I have updated the benchmark with C API example which is 17x times faster than db.prepare and 225x faster than typed API.

@stephencelis
Copy link
Owner

@TomasLinhart db.prepare is fairly lightweight, but there is implicit type conversion happening there that isn't happening in your native example. Assuming your benchmarks are from a release build, we may hit the point where Swift becomes the bottleneck (and will hopefully be optimized automatically in the future). I'll check for optimizations that can be made there, as well, though.

@TomasLinhart
Copy link

@stephencelis You are right, I checked your code for db.prepare and it is looking good. I tried to remove the logic for generator and then it is almost same speed as my C API example. So I guess biggest bottleneck in db.prepare is row.append but it is not possible to do much about it...

@stephencelis
Copy link
Owner

@TomasLinhart Were you running things in debug mode? My results:

using typed API took 6.32480198144913 seconds
using db.prepare took 0.377619981765747 seconds
using C native API took 0.0522429943084717 seconds

If I change your iteration logic to use sqlite3_column_type and sqlite3_column_{type} methods to determine the types and yield arrays of rows, there is negligible overhead:

using db.prepare took 0.388479948043823 seconds
using C native API took 0.382124006748199 seconds
        var results = [[Any?]]()
        if (sqlite3_prepare_v2(db, query.cStringUsingEncoding(NSUTF8StringEncoding)!, -1, &statement, nil)
            == SQLITE_OK) {
                let columnCount = sqlite3_column_count(statement)
                while (sqlite3_step(statement) == SQLITE_ROW) {
                    var row = [Any?]()
                    for idx in 0..<columnCount {
                        switch sqlite3_column_type(statement, Int32(idx)) {
                        case SQLITE_BLOB:
                            let bytes = sqlite3_column_blob(statement, Int32(idx))
                            let length = sqlite3_column_bytes(statement, Int32(idx))
                            row.append(Blob(bytes: bytes, length: Int(length)))
                        case SQLITE_FLOAT:
                            row.append(Double(sqlite3_column_double(statement, Int32(idx))))
                        case SQLITE_INTEGER:
                            let int = Int(sqlite3_column_int64(statement, Int32(idx)))
                            var bool = false
                            if let type = String.fromCString(sqlite3_column_decltype(statement, Int32(idx))) {
                                bool = type.hasPrefix("BOOL")
                            }
                            row.append(bool ? int != 0 : int)
                        case SQLITE_NULL:
                            row.append(nil)
                        case SQLITE_TEXT:
                            row.append(String.fromCString(UnsafePointer<CChar>(sqlite3_column_text(statement, Int32(idx))))!)
                        case let type:
                            assertionFailure("unsupported column type: \(type)")
                        }
                    }
                    results.append(row)
                }
                sqlite3_finalize(statement)
        }

Assuming you add logic to your C API example that handles the underlying types at all, I imagine there is little to no performance hit using SQLite.swift.

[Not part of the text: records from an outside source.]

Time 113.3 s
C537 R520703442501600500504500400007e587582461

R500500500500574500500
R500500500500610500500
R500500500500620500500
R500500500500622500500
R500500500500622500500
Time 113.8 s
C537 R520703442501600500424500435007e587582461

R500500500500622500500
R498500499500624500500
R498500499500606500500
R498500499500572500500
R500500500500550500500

Given that, the typed interface is still weighing in at about 21x less performant in this case, which is better than 225x, but slow enough to warrant investigation and cleanup when I can.

Meanwhile, you should be able to batch/stream the results into your interface to avoid such big delays and still be able to use the typed interface.

@TomasLinhart
Copy link

Yeah, I was, sorry about that. So db.prepare is fast enough, check my last comment, biggest overhead is the append but there is not much we can do about that.

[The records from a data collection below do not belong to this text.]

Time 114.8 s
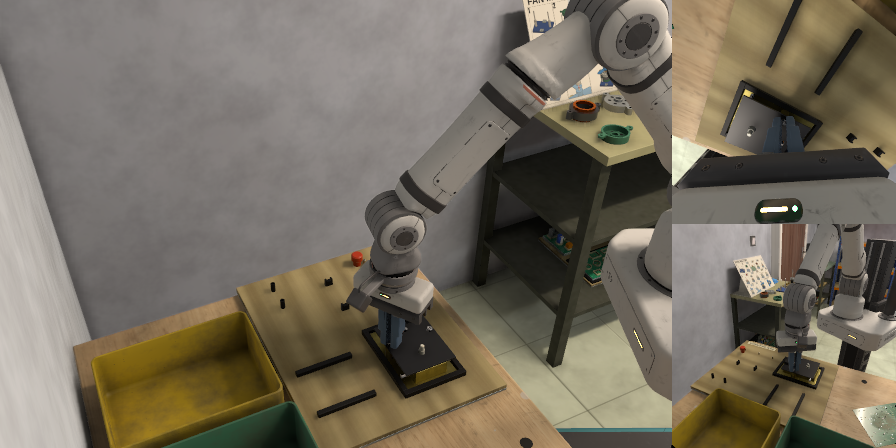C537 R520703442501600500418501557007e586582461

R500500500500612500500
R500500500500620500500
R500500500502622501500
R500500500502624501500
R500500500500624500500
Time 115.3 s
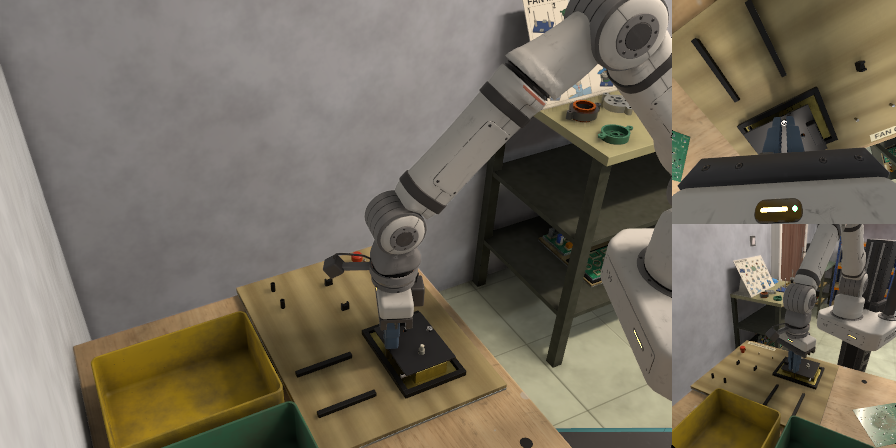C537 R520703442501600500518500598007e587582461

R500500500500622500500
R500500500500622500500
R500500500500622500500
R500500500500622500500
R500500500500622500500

So only problem is only the typed interface. 😄

@stephencelis
Copy link
Owner

@TomasLinhart Ah, good to hear you're seeing the same results as me now :)

In the end I think the typed interface will become more performant as Swift improves its own performance, but I do believe in making optimizations in SQLite.swift wherever possible, so I'll try to dig in sometime soon!

@stephencelis
Copy link
Owner

@TomasLinhart Actually, the point about append is a good one. I've seen cases where things like reduce and map are slower, but map actually improves the performance here quite a bit:

using db.prepare took 0.273506999015808 seconds
using C native API took 0.397485971450806 seconds

I'll commit this optimization (and more) when I have more time to dig in. Thanks!

@stephencelis
Copy link
Owner

Also quickly cached columnNames in the QueryGenerator and we're down to 3.4x the slowdown of the original db.prepare and 5x with the new improvements.

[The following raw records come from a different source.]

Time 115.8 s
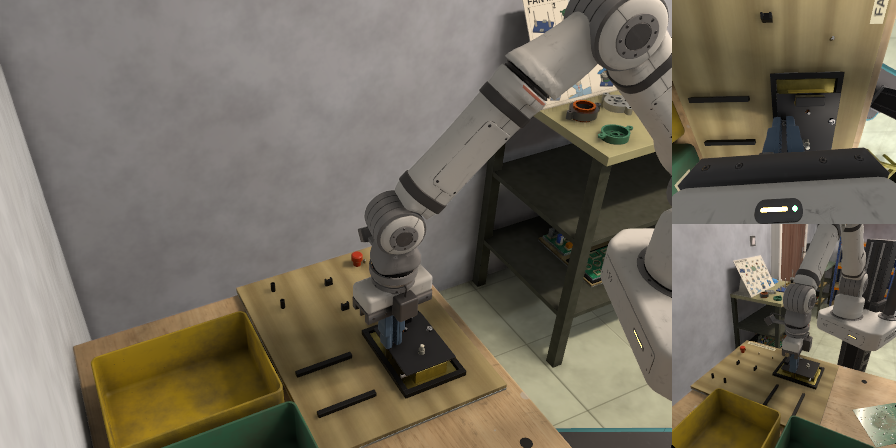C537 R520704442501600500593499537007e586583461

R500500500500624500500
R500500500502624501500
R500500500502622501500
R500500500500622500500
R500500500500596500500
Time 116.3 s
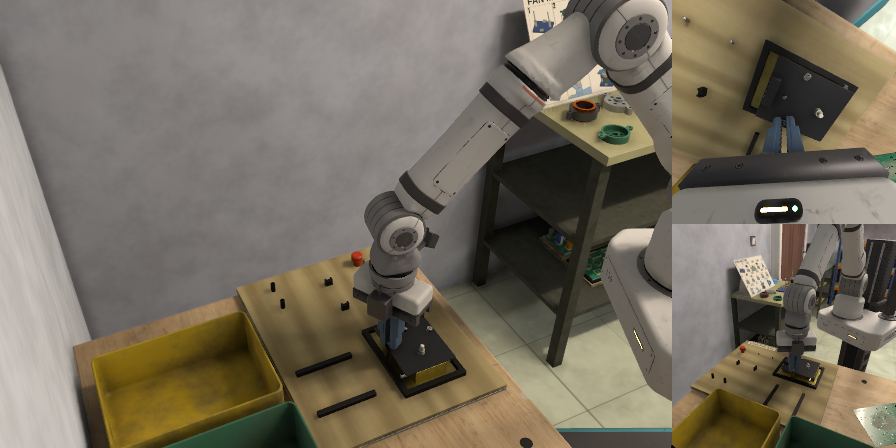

using typed API took 1.3848859667778 seconds
using db.prepare (old) took 0.388479948043823 seconds
using db.prepare took 0.279254972934723 seconds

This may be the easiest win for now. I'm not sure if you want to dig in for any more optimizations.

@TomasLinhart
Copy link

Hehe, I was also digging down and discovered same problem 😄

@stephencelis
Copy link
Owner

One last improvement is an internal restructuring of how Row stores its data:

using typed API took 0.305689036846161 seconds
using db.prepare (new) took 0.307142019271851 seconds

Iteration should basically be identically performant, now.

OK! I'll push these fixes but then I really need to get back to work 💨

@TomasLinhart
Copy link

Good job, I am glad the problem was discovered. Looking forward to your commit! 😃

@stephencelis
Copy link
Owner

Closed by:

@stephencelis
Copy link
Owner

Thanks for your help, @TomasLinhart!

@violabg
Copy link
Author

violabg commented Dec 18, 2014

Hi Stephen,
I don't know if you had any chances to look at my sample code, but the last commit did not improve much for me.
Also when I try this:

let PDFs = pdfDb!.pdfsTb.table
let categories = pdfDb!.categoriesTb.table

let query = PDFs.select(PDFs[*], categories[pdfDb!.categoriesTb.id], categories[pdfDb!.categoriesTb.name], categories[pdfDb!.categoriesTb.thumb], categories[pdfDb!.categoriesTb.orderid])
.join(categories, on: categories[pdfDb!.categoriesTb.id] == PDFs[pdfDb!.pdfsTb.categoryId])
.filter(PDFs[pdfDb!.pdfsTb.languageId] == language.id)

it breaks saying :
fatal error: no such table: "pdf": file /workspace/apple/ios8/SQLitePerformance-master/SQLite.swift/SQLite Common/Database.swift, line 335

with it didn't happen before

@stephencelis
Copy link
Owner

@violabg That sounds like an unrelated issue. What does pdfDb!.pdfsTb.table look like? If you run pdfDb!.run("select count(*) from pdfs") (or whatever your PDFs table name is) you should get the same error. It sounds like the table doesn't exist yet.

@violabg
Copy link
Author

violabg commented Dec 18, 2014

let PDFs = pdfDb!.pdfsTb.table
let categories = pdfDb!.categoriesTb.table
println(PDFs.count) //prints 467
println(categories.count) //prints 13
let query = PDFs.select(PDFs[*], categories[pdfDb!.categoriesTb.id], categories[pdfDb!.categoriesTb.name], categories[pdfDb!.categoriesTb.thumb], categories[pdfDb!.categoriesTb.orderid]).join(categories, on: categories[pdfDb!.categoriesTb.id] == PDFs[pdfDb!.pdfsTb.categoryId]).filter(PDFs[pdfDb!.pdfsTb.languageId] == language.id)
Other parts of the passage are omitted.